Георгий Гулиа - Человек из Афин
…Перикл сказал однажды Фидию, прогуливаясь на Акрополе:
– Друг мой, чем ты полагаешь украсить этот холм?
– Чем? – удивился Фидий. – Пропилеи, которые возводит Мнезикл, Храм Ники зодчего Калликрата и, наконец, Парфенон, возводимый Иктином и Калликратом. Этого разве мало? Я не перечислил еще многих сооружений, намеченных…
Перикл перебил его: 1
– Это все хорошо. И я осведомлен об этом вполне. Но ты сам что полагаешь соорудить?
– Я?
– Да, ты. Вот этими руками.
И Перикл сжал ему руку повыше локтя. Ваятель был смущен. Совсем не готов к ответу. И он начал придумывать, что бы ему сказать.
– Не трудись, – продолжал Перикл, – я нашел для тебя прекрасное занятие.
Он повел ваятеля на то место, где возводились Пропилеи. Стал лицом к востоку.
– Не кажется ли тебе, – сказал Перикл Фидию, – что здесь чего-то будет недоставать после того, как мы осуществим все свои планы?
Так как ваятель все еще продолжал недоумевать, Перикл раскрыл тайну еще одного замысла:
– Не кажется ли тебе, Фидий, что на этом холме прекрасное место для маяка?

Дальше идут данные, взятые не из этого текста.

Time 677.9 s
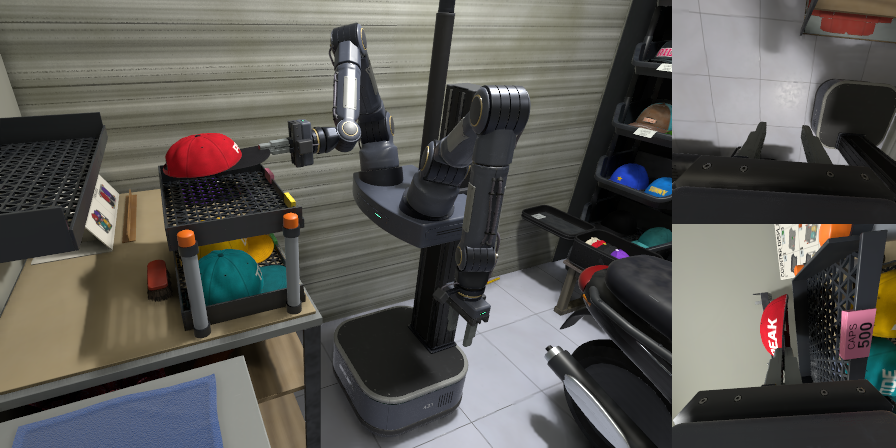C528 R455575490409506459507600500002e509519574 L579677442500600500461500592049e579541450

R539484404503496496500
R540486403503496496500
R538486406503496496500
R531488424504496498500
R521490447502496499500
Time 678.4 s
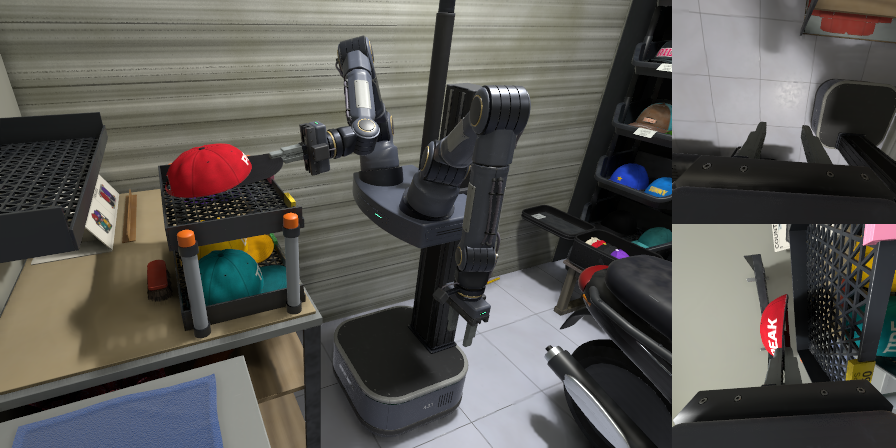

– Для маяка? – изумился ваятель.
– Да. Но не о том маяке ты думаешь! Я имею в виду маяк божественный, маяк – духовный, маяк – нравственный. Я говорю о символе – оборонителе Афин… Скажи мне, каковы самые драгоценные материалы, которыми пользуются ваятели?
Фидию нетрудно было ответить на этот вопрос. И он сказал:
– Мрамор.
– А еще?
– Дерево, растущее в Колхиде, именуемое буксус.
– А еще?
– Небольшие изваяния для храмов из золота.
– Значит, золото?
– Да.
– А еще?
Фидий подумал… Что еще? Что дороже золота?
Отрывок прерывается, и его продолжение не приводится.